Pour les usagers des trains, ce sera bientôt une tradition. A chaque changement d’horaire, le deuxième dimanche de décembre, les tarifs des billets et des abonnements prennent l’ascenseur. A peine les hausses de 2010 (+5,9%) et celle de 2011 (+1,2%) sont-elles digérées que la prochaine est en vue: +5,6% à la fin de 2012. Et autant être avertis: d’ici à 2018, le surcoût par rapport aux prix actuels se chiffrera à 20%!
Ces renchérissements doivent certes être justifiés pour être avalisés par Monsieur Prix, mais les CFF ont un argument imparable: Berne a décidé d’augmenter le prix du sillon, la redevance versée par les entreprises de transport pour circuler sur le réseau, afin de financer et d’améliorer l’infrastructure ferroviaire suisse. Pour ces dernières, la hausse des coûts sera de quelque 10%.
Objectifs stricts
Pas question toutefois de terminer l’année dans les chiffres rouges. «La Confédération détient 100% des actions de l’ancienne régie, et c’est elle qui fixe les objectifs financiers», précise Patricia Claivaz, porte-parole des CFF. Les CFF vont donc s’en sortir, d’une part, en lançant un vaste programme d’économies qui devrait leur permettre de retrouver 500 millions de francs par an d’ici à 2017, et, d’autre part, avec des hausses de tarifs.

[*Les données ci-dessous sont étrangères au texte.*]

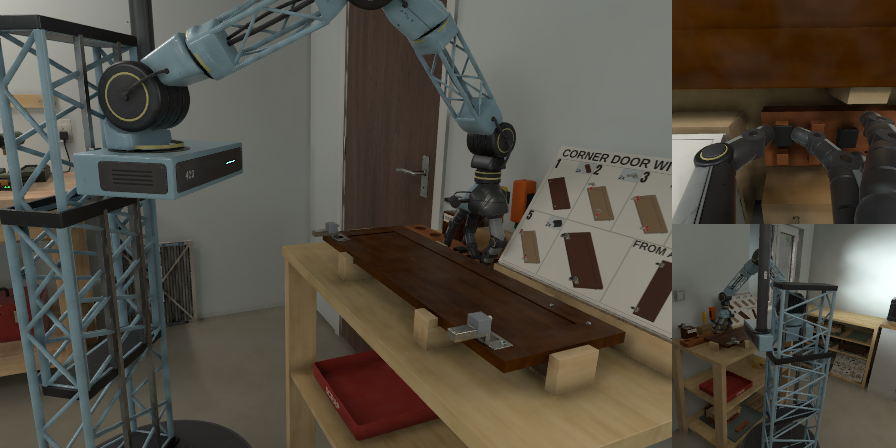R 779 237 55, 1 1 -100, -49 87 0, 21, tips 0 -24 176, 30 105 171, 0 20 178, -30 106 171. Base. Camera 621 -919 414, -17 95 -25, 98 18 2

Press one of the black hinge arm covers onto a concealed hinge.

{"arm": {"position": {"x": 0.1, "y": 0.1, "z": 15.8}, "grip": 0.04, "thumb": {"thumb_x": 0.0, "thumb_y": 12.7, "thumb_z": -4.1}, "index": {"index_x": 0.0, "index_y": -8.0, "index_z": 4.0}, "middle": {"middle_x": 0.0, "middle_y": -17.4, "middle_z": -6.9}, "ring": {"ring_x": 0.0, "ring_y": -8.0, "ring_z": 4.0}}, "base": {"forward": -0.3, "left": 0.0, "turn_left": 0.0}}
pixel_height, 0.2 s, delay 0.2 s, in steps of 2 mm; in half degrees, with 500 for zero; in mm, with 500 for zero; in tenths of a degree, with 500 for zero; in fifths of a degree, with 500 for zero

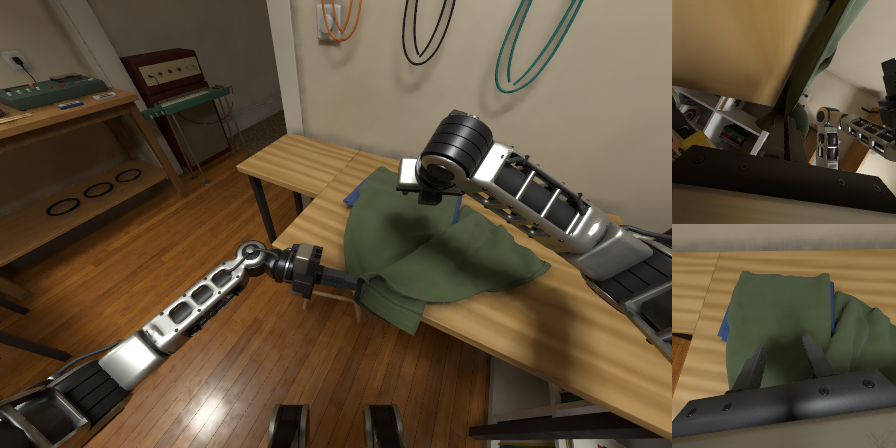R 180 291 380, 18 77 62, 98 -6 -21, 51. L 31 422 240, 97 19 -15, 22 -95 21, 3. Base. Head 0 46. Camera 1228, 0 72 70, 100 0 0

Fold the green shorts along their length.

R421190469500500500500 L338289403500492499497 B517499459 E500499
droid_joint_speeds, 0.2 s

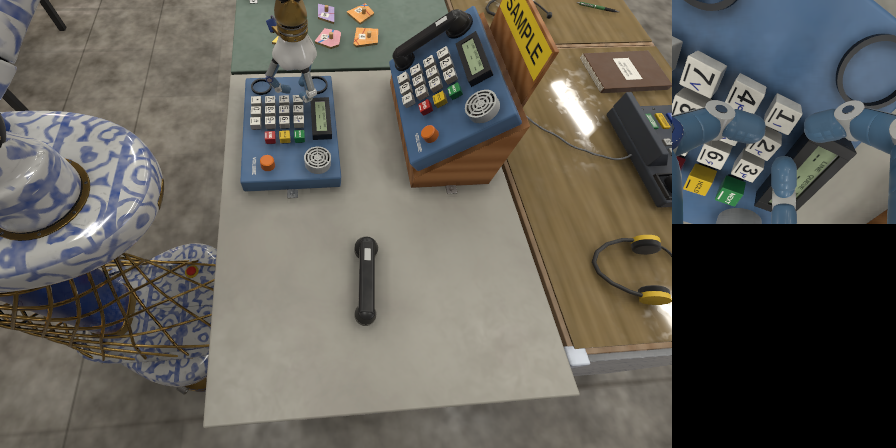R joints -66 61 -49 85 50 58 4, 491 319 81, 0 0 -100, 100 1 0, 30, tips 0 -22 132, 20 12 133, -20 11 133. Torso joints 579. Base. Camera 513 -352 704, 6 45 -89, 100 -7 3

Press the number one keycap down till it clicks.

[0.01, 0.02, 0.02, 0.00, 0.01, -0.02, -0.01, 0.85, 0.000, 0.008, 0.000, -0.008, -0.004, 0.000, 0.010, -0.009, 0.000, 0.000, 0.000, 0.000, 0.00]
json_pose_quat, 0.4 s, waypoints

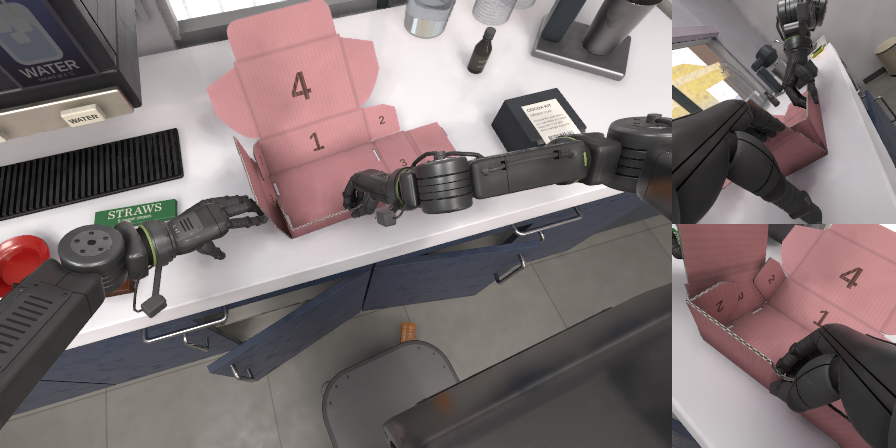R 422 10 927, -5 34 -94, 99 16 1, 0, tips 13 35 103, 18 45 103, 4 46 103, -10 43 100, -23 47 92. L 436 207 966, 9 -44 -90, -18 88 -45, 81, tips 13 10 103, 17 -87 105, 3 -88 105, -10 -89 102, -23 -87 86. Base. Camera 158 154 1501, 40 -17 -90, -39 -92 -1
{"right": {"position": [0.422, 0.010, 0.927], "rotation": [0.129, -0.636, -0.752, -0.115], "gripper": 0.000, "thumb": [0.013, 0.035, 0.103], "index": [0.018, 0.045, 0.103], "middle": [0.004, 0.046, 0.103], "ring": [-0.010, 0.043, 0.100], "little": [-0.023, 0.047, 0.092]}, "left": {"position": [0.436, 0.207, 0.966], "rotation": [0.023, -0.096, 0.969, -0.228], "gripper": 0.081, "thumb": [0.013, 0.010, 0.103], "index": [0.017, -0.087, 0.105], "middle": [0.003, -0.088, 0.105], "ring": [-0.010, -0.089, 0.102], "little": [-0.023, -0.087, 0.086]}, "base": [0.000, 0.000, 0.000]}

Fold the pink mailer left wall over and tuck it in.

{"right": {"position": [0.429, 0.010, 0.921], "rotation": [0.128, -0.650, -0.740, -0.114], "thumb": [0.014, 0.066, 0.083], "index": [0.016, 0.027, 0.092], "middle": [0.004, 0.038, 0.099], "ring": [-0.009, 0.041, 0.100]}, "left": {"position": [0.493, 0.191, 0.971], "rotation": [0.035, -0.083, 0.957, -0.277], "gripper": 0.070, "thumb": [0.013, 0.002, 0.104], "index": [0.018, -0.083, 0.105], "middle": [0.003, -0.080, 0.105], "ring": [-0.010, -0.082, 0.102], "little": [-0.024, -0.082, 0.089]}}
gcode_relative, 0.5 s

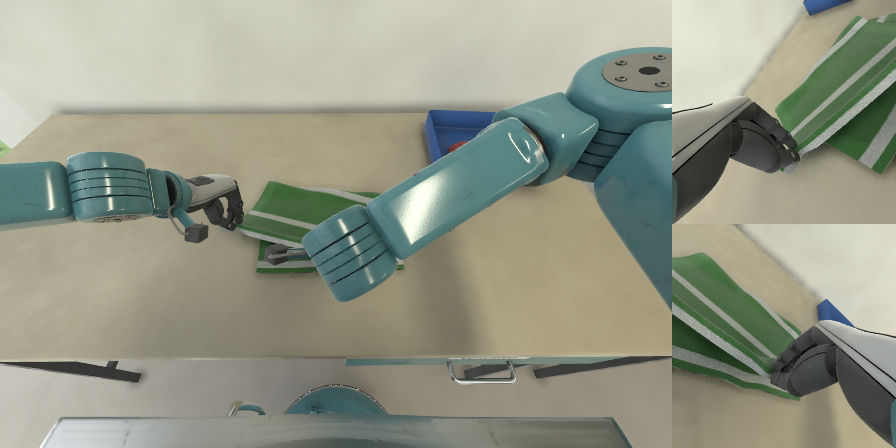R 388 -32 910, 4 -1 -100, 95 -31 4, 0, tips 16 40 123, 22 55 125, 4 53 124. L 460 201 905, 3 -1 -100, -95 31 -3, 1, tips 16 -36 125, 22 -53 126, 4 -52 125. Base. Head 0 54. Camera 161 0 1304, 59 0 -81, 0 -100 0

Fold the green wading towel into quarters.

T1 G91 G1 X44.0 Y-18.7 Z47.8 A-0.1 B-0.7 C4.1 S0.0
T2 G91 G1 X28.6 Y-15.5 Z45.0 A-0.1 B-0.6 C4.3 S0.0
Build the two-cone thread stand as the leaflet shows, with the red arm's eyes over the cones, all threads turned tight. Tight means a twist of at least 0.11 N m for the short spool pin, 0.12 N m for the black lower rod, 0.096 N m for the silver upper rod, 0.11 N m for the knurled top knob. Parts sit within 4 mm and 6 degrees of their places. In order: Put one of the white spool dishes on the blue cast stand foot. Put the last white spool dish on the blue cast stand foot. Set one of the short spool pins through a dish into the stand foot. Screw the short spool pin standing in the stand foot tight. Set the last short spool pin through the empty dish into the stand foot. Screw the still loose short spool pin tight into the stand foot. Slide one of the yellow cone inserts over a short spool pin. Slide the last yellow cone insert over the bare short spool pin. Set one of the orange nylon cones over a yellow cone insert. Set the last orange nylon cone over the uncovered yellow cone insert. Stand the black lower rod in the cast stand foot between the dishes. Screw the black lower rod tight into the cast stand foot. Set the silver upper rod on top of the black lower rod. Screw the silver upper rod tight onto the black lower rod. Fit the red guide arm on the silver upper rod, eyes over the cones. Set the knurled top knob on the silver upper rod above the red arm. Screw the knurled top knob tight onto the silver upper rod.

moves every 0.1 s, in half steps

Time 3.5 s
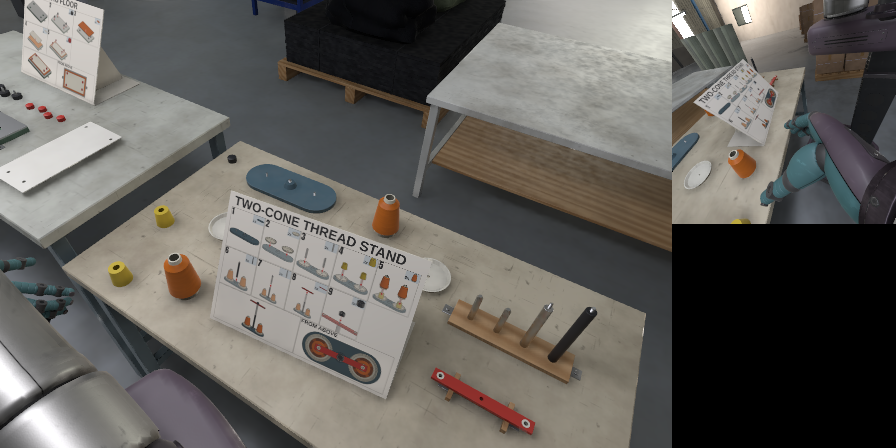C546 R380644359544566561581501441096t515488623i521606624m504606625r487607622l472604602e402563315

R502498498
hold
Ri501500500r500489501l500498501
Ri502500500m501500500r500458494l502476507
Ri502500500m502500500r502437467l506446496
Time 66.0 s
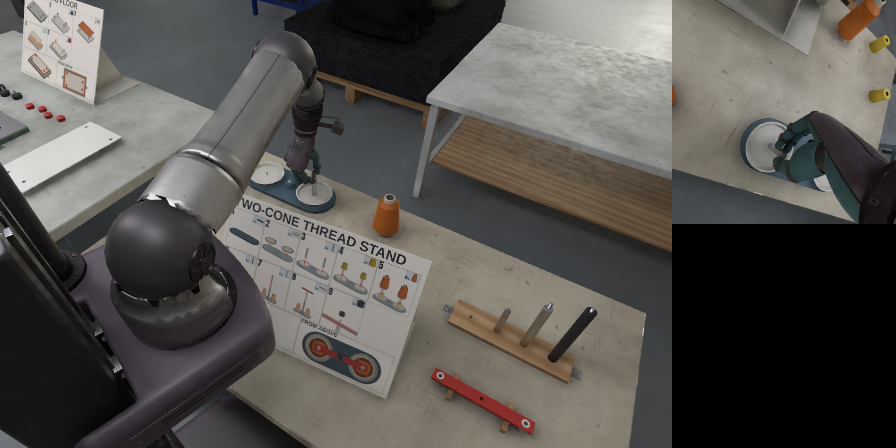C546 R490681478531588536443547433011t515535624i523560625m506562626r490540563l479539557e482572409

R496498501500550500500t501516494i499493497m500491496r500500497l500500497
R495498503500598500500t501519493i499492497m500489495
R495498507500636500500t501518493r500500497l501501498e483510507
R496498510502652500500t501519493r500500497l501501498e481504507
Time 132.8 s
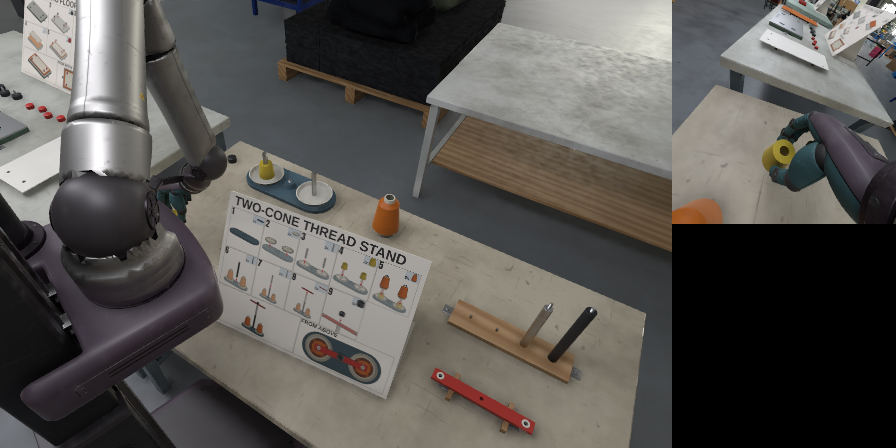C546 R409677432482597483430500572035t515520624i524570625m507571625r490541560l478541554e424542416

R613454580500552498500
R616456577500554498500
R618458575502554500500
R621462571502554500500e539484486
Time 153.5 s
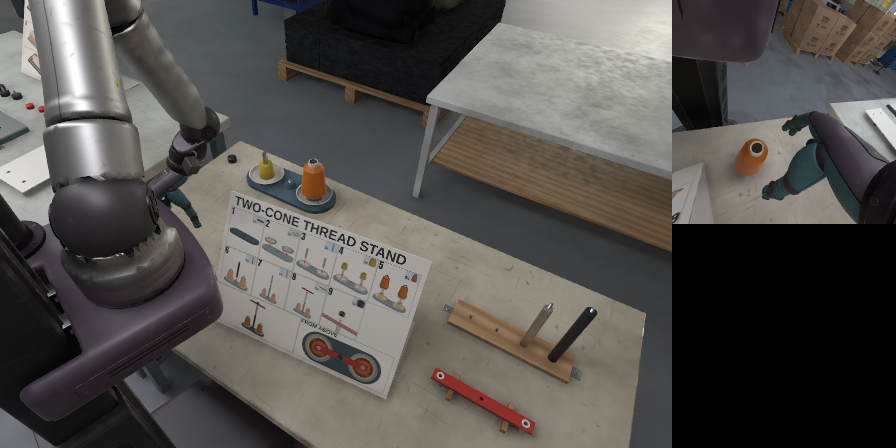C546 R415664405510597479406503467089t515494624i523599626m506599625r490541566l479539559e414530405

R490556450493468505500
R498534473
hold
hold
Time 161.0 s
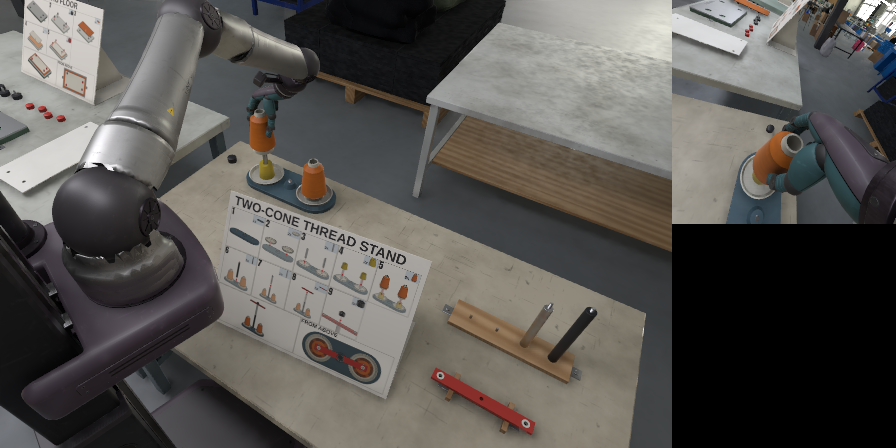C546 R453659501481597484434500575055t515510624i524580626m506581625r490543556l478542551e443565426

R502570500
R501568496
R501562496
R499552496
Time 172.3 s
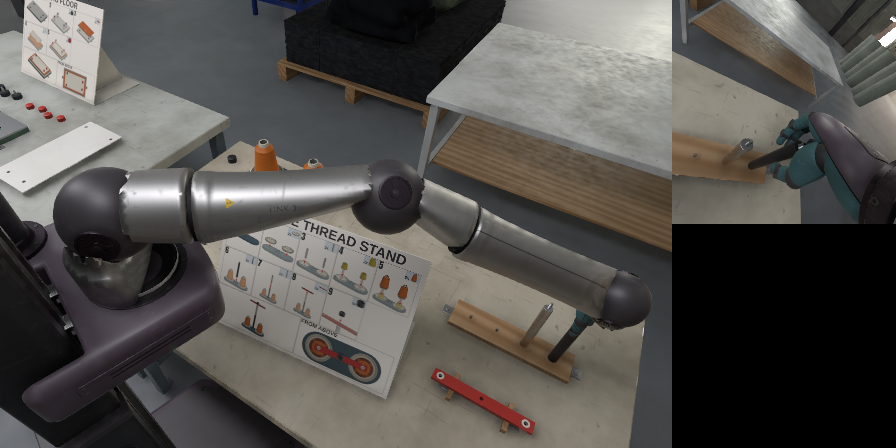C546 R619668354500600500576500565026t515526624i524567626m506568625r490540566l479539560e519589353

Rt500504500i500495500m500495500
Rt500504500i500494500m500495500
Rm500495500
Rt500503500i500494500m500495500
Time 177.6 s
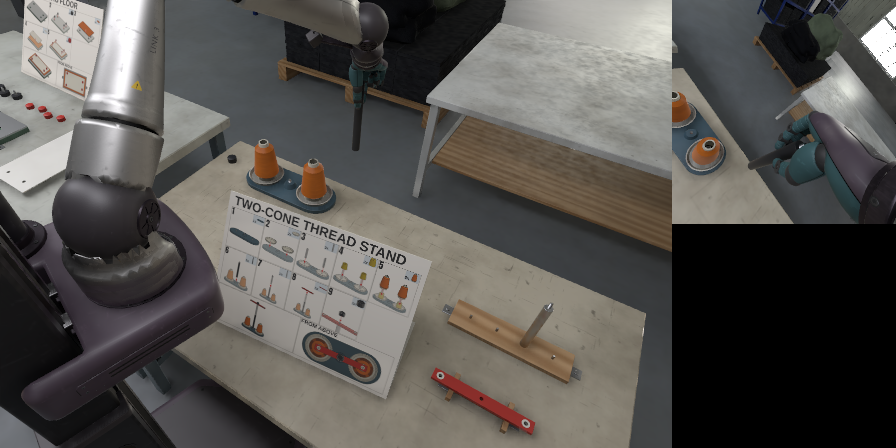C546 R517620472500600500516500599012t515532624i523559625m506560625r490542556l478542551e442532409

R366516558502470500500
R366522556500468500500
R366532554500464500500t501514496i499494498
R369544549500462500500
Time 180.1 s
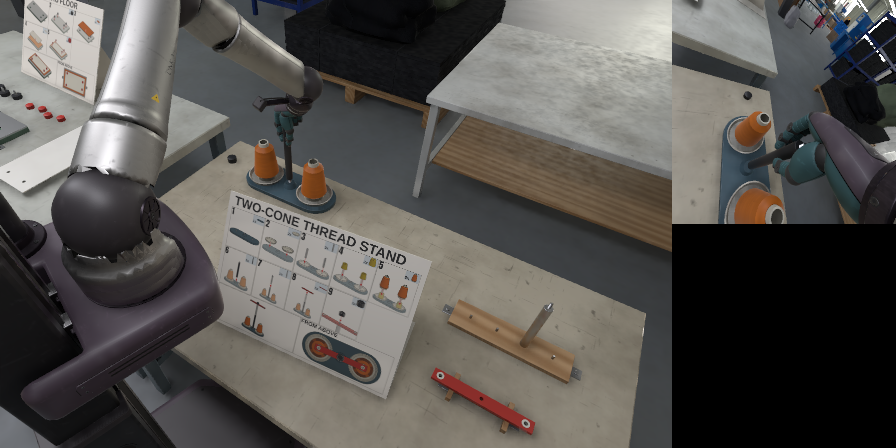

Pour les passagers, la première mesure engendrera, inévitablement, une baisse des prestations. Alors que, par exemple, deux gares sur trois ont déjà été fermées, on peut s’attendre à de nouvelles réductions. Si bien que les clients du rail paieront davantage… pour en faire toujours davantage par eux-mêmes.
Les consignes fixées par Berne sont en effet très claires (lire encadré). On attend des CFF, non seulement une hausse de la productivité, mais même encore un bénéfice, chiffré à 402 millions de francs en 2012. Cette dernière exigence fait sourire. Comment une société portée à bout de bras par les pouvoirs publics pourrait-elle être rentable? Le géant ferroviaire a reçu, en 2010, 3,224 milliards de francs de la Confédération, des cantons et des communes. Et, si «bénéfice» il y a, à quoi sert-il?
«Ces recettes sont entièrement réinvesties dans l’achat de nouveaux trains», répond Patricia Claivaz. En 2010, les CFF ont réalisé un bénéfice de 292,6 millions de francs. Or, ils ont investi 1 milliard, soit trois fois plus, dans l’achat de nouveaux trains. L’endettement de la société augmente en conséquence et se montait à 8 milliards à la fin de 2010.
Mieux avec moins
A la lecture de ces objectifs financiers (lire encadré), toujours plus draconiens, se pose, toutefois, la question de savoir si la Confédération n’est pas en train de se dés engager du transport des voyageurs dans une stratégie de profit. «Rien à voir, proteste la porte-parole. Le Conseil fédéral veut augmenter les recettes pour améliorer l’infrastructure ferroviaire, très sollicitée.»
Question d’interprétation. On peut, en effet, voir cette évolution par l’autre bout de la lorgnette. Les améliorations promises se feront en effet sans solliciter davantage les pouvoirs publics. Le train deviendra-t-il un luxe réservé aux plus aisés? Cette évolution va à l’encontre d’une politique en faveur de transports publics accessibles à tous.
Claire Houriet Rime
LES OBJECTIFS FIXÉS PAR BERNE
La pression est croissante
Quelque 350 millions de passagers montent chaque année dans un train CFF. Pendant de longues années, le rail suisse n’avait pas d’autre but que d’amener les passagers à bon port dans les meilleures conditions. En 1999, l’ancienne régie est devenue une société anonyme. Une privatisation purement formelle, puisque la Confédération détient toujours la totalité des actions, mais qui a modifié de fond en comble la philosophie de l’entreprise.
Dans les objectifs fixés pour 2003–2006, Berne demandait ainsi aux CFF de réaliser un «bénéfice convenable» et d’appliquer une stratégie «conforme aux principes éthiques et à ceux du développement durable», en améliorant continuellement «la satisfaction de ses clients». Le volet 2007–2010 visait un bénéfice annuel de 170 millions de francs, «tout en accroissant l’utilité pour les clients».
La pression sur les coûts s’est accrue depuis. Pour les années 2011–2014, le bénéfice annuel doit atteindre 402 millions de francs, tout en développant et en fournissant, certes, des «solutions de mobilité attrayantes, sûres, ponctuelles et de qualité». Mais la satisfaction des clients revendiquée pour 2003 a disparu du tableau.